SaaS Payments
What is a Payment Hold?
Published: September 12, 2025

What is a payment hold?
A temporary authorization known as a payment hold lowers your available balance without instantly deducting the money. It is a reservation of funds to guarantee that the transaction can be finished later rather than a final charge.
The reserved funds are not available for further withdrawals or purchases due to this temporary hold. You risk having your transaction rejected or incurring an overdraft fee if you try to use these reserved funds.
A hold is a pending stage in a successful payment, whereas a failed transaction is a total rejection. This is the main distinction between the two.
Feature |
Payment Hold |
Failed Transaction |
Status |
Temporary authorization; transaction is pending. |
Final rejection; the transaction is stopped. |
Fund Impact |
Reduces the available balance or credit. |
No impact on the account balance. |
Outcome |
The transaction is either finalized or expires. |
The transaction is void and must be re-initiated. |
Why are payment holds used?
A common and secure technique for risk management and security for both buyers and sellers is the usage of payment holds.
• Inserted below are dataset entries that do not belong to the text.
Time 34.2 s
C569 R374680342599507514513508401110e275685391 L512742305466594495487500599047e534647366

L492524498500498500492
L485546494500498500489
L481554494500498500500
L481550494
They serve as a safeguard, giving merchants and payment processors time to confirm funds and guarantee the validity of a transaction.
Their main objectives are:
- Prevention of Fraud: They guard against fraud, illegal transactions, and other fraudulent activity.
- Fund Guarantee: They guarantee that there are enough funds on hand to cover a payment, avoiding both buyer overdrafts and seller nonpayment.
- Buyer protection: They guarantee that the seller can complete their commitment prior to the full release of payments.
In which situations are payment holds most common?
Holds are used deliberately when there is a perceived danger or when the total value of the transaction could fluctuate.
- Online purchases from unknown or unfamiliar vendors are examples of such situations.
- Transactions with valuable goods.
- Services like hotel stays or automobile rentals that have varying final costs.
- Purchases in which, after the first authorization, extra fees, such as delivery or tips, may be added.
How long do holds last?
Duration of Holds
The length of a payment hold can vary depending on the payment method and specific circumstances.
- Credit & Debit Cards: Holds typically last between 24 hours and 7 business days.
- PayPal: Funds may be held for up to 21 days, especially for new sellers or higher-risk transactions.
It is always best to check with your payment provider for their specific policies.
Potential Issues
While protective, payment holds can sometimes lead to problems:
- Duplicate Holds: Can occur by mistake, tying up funds unnecessarily and reducing your available balance.
- Transaction Rejections: If a hold consumes too much of your available credit or balance, subsequent transactions may be declined.
- Delayed Access to Funds: For sellers, especially small businesses, holds can disrupt cash flow by delaying access to payments.
How can individuals and businesses avoid payment holds?
While not always avoidable, you can take proactive steps to minimize the chances of a payment hold:
- Complete All Verification: Promptly provide accurate and up-to-date information for any verification processes requested by a bank or payment gateway.
- Comply with Security Standards: Businesses handling card data should adhere to standards like PCI DSS.
- Use Security Tools: Implement two-factor authentication for customer accounts and use address verification services (AVS) to confirm billing addresses.
- Maintain Clear Communication: Businesses should be transparent with customers about payment processing times and potential delays.
- Monitor Account Activity: Regularly review your transaction history and dispute any unauthorized charges immediately.
Is it legal for companies to hold funds?
In general, it is acceptable for payment gateways to store funds. Strict adherence to regulations and the conditions specified in their merchant account agreements control their behavior.
It is frequently necessary for payment processors to temporarily retain cash in order to reduce risks such as chargebacks and fraud. Additionally, they are required by laws like KYC (Know Your Customer) and AML (Anti-Money Laundering) to keep an eye on transactions and may retain money connected to questionable activities. To learn the terms under which funds may be retained, merchants should carefully read their agreements.
Conclusion
A SaaS payment hold is a normal and legal part of modern financial security. Although having your available cash momentarily decreased can be irritating, this procedure is necessary to guard against fraud and guarantee that transactions are authentic. You can handle digital payments more confidently and manage your money more effectively if you know why and when holds happen.